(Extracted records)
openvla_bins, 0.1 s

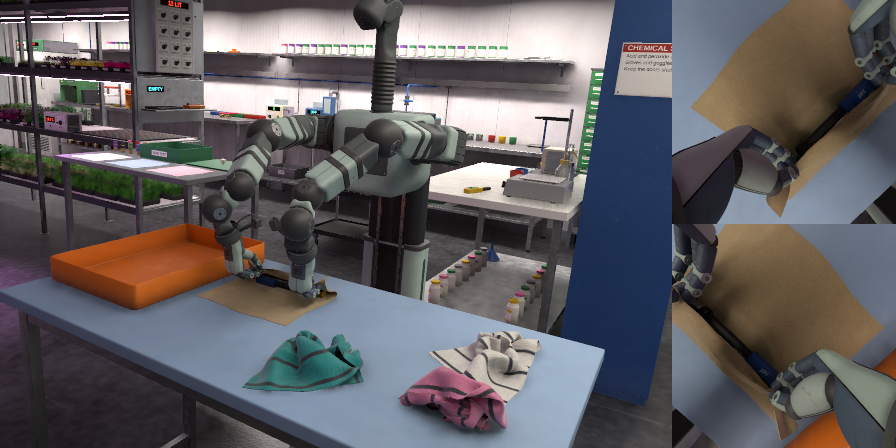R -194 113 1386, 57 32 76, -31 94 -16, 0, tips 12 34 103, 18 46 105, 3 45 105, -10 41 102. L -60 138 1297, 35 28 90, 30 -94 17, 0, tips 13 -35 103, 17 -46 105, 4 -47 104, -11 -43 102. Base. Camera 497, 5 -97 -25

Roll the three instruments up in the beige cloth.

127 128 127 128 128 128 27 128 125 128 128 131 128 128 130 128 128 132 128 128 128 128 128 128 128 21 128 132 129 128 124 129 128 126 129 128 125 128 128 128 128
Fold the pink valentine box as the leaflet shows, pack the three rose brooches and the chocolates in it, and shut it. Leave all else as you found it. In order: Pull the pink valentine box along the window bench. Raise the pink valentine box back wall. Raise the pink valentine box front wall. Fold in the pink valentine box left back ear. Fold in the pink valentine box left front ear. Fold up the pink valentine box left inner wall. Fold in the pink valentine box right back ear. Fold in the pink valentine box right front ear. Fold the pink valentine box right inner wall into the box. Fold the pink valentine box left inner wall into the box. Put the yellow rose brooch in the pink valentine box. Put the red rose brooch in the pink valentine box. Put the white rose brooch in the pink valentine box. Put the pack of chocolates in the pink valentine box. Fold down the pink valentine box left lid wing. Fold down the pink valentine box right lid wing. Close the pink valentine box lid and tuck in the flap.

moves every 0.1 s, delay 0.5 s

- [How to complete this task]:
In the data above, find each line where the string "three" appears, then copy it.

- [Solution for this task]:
Roll the three instruments up in the beige cloth.
Fold the pink valentine box as the leaflet shows, pack the three rose brooches and the chocolates in it, and shut it. Leave all else as you found it. In order: Pull the pink valentine box along the window bench. Raise the pink valentine box back wall. Raise the pink valentine box front wall. Fold in the pink valentine box left back ear. Fold in the pink valentine box left front ear. Fold up the pink valentine box left inner wall. Fold in the pink valentine box right back ear. Fold in the pink valentine box right front ear. Fold the pink valentine box right inner wall into the box. Fold the pink valentine box left inner wall into the box. Put the yellow rose brooch in the pink valentine box. Put the red rose brooch in the pink valentine box. Put the white rose brooch in the pink valentine box. Put the pack of chocolates in the pink valentine box. Fold down the pink valentine box left lid wing. Fold down the pink valentine box right lid wing. Close the pink valentine box lid and tuck in the flap.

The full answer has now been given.